The summer solstice, the longest day of the year, is our one chance to truly max out on daylight fun. This year, June 21 falls on a Saturday, so there’s no excuse to while the day away indoors. Catching the sunrise and tracking that golden orb to sunset is required for a self-respecting solstice celebration; here are a few ideas for all those long hours in between.
With a little more than 15 hours of daylight to burn, the first day of summer is an ideal time to conquer an extra-long bike or hike trip. See how much of the 95-mile Bonneville Shoreline Trail you can pedal in a day. Or, tackle a tantalizing peak like Mount Nebo; at 11,929 feet, it’s the tallest in the Wasatch Range. The North Ridge is the “easy” route. Ten miles long, it takes nine to 12 hours to complete. The sun will be up for it—are you?
For more information, call Uinta-Wasatch-Cache National Forest at 801-466-6411
The Sunrise to Sundown Lounge
Always out on an epic? Switch it up. Take an all-day picnic, lounge around and watch the sun and its shadows slowly shift around you. While any favorite outside spot with long views and a bit of shade will do, watching the Caribbean-like Bear Lake sparkle blue and bluer under the shifting sun is so mesmerizing you might as well take all day to do it. Hit up Bear Lake State Park at sunrise. Yes, it’s early, but you’ve got all day to nap. Stake out a spot with some shade and set up shop.

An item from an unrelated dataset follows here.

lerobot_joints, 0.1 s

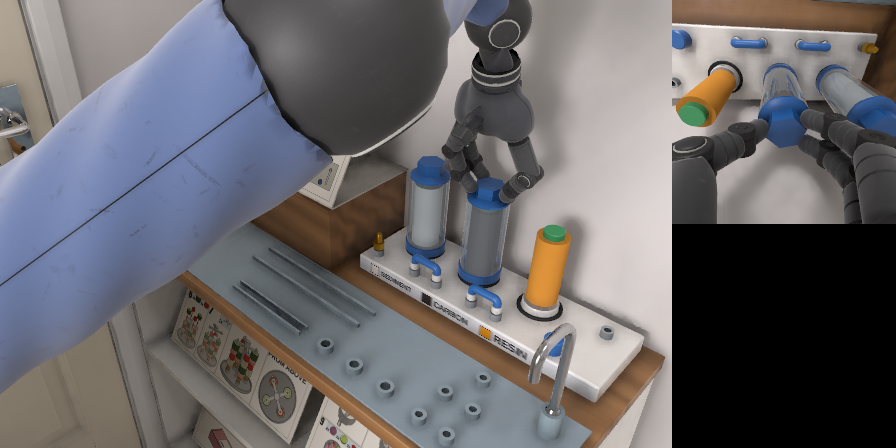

Bear Lake State Park, 940 N. Bear Lake Blvd., Garden City, 435-946-3343, $8 vehicle entrance fee, StateParks.Utah.gov
The Hat Trick
Utopia for outdoor-adventure lovers, Utah has a bit of it all. How much can you fit into one day? We figure at least a three-fer; it’s all about proximity and well-considered logistics. Moab’s River Road (Highway 128) is an excellent example.
Hike: Take a sunrise tour of the Fisher Towers.
Boat: Jump on the Colorado River’s Moab Daily section from Hittle Bottom to Take-Out Beach through the heat of the day (if you go with an outfitter, take an afternoon half-day trip).
Boulder: As the canyons cool, mosey south one bend down the road to Big Bend for a boulder session. Mix and match options: Bike the new Moab Canyon Pathway bike lane along the River Road, or hike to Morning Glory Natural Bridge through Negro Bill Canyon.
For more information, call Moab Information Center at 800-635-6622
Throw the Sun a Party
Come on, it’s finally summer; throw the sun a party! You can celebrate the bounty that the sun provides by hosting a locavore potluck featuring fresh local foods. Wake up early and greet the day with a cup of joe. The beans weren’t grown in the Beehive State, but try to seek out a local roaster. Head to the closest farmers market for breakfast, find a list at Utah’s Own (UtahsOwn.Utah.gov), and search out ingredients for your feast. Expect inspiration such as spicy arugula and scallions, cooling basil, lip-staining cherries and sweet, juicy blueberries. Head home to whip up your offering. The invitation should read: “backyard sunfest, lunchtime to sunset, bring food and drink to last.”
Check the Solar Calendar
Modern life has built walls, towers and subdivisions obscuring the horizon. What better way to reconnect than to contemplate man’s longstanding connection to the sun’s journey across our sky?
Take the Solstice Panel at Hovenweep National Monument (970-562-4283, NPS.gov/Hove) in southwestern Colorado for example. At sunrise on the summer solstice, cleverly positioned circular petroglyphs etched in the sandstone by Ancestral Puebloans are sliced in half by two horizontal beams of light, which slowly meet as the sky brightens.
The Sun Tunnels (UMFA.Utah.edu/suntunnels_selfguide), a more modern take, adorn the Great Basin Desert. Among the earliest examples of land art, they were installed in 1973 by Nancy Holt (who died in February) to illuminate our connection to the environment. The four concrete cylinders—18 feet long, 9 feet in diameter—form a cross and are each aligned to frame either the summer or winter solstice sunrise and sunset. This year, expect crowds commemorating Holt’s achievement and life’s work. The only shade out there is offered by the tunnels themselves, and late June is plenty hot, so plan appropriately.